Action for Happiness is a movement, set up with the intention of bringing people together to create a happier society. Recent studies show that mixed anxiety and depression is the most common mental disorder in Britain, that depression affects 1 in 5 older people and self-harm statistics here are one of the highest rates in Europe. Not only that, but only 1 in 10 prisoners have no mental disorder. Action for Happiness believe that we should all be working to eliminate as much misery as possible from society, and that if everyone made that their goal we’d radically improve societies.

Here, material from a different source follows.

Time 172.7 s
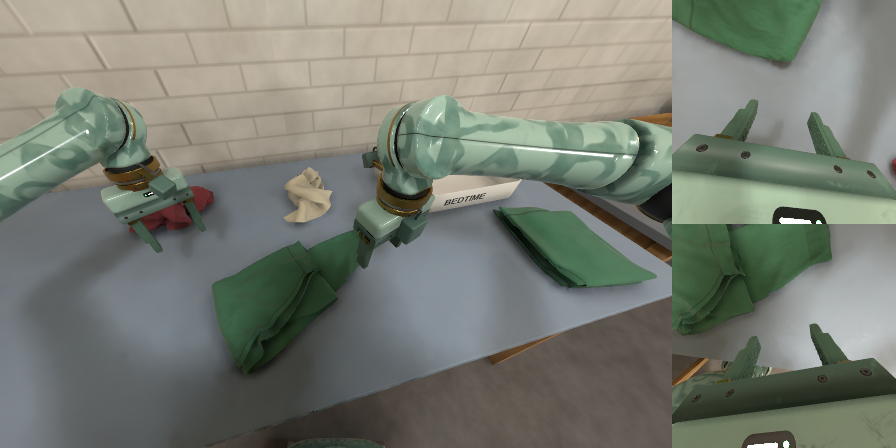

Rather than some far-off dream, the group has already got a following in 118 countries, and they’re informed by scientific ideas as well as sociological ones. There’s a 50-strong series of actions so far on their website designed to improve your own happiness and that of people around you. Everything is in bite-size chunks, so it really is possible to bring it together into your day rather than feeling like you have miles and miles of information to try and plough through and digest.

But why happiness? As well as the obvious, happiness is also shown to significantly improve physical health, and makes for a more fulfilled existence. Happiness as a philosophy for better communities dates back to Frances Hutcheson in the 18th century, who described the best society as the one that had “the greatest happiness of the greatest number.”

Action for Happiness has a York group as well as two Leeds ones. YorKind is an action group to help the people of York find, sustain and promote happiness, while Positive Psychology Leeds is all about personal development, spirituality and related subjects. Self Esteem and Happier Lives also meet in our neighbouring city, and they look at ways of increasing skills in positive thinking, relationships and personal development.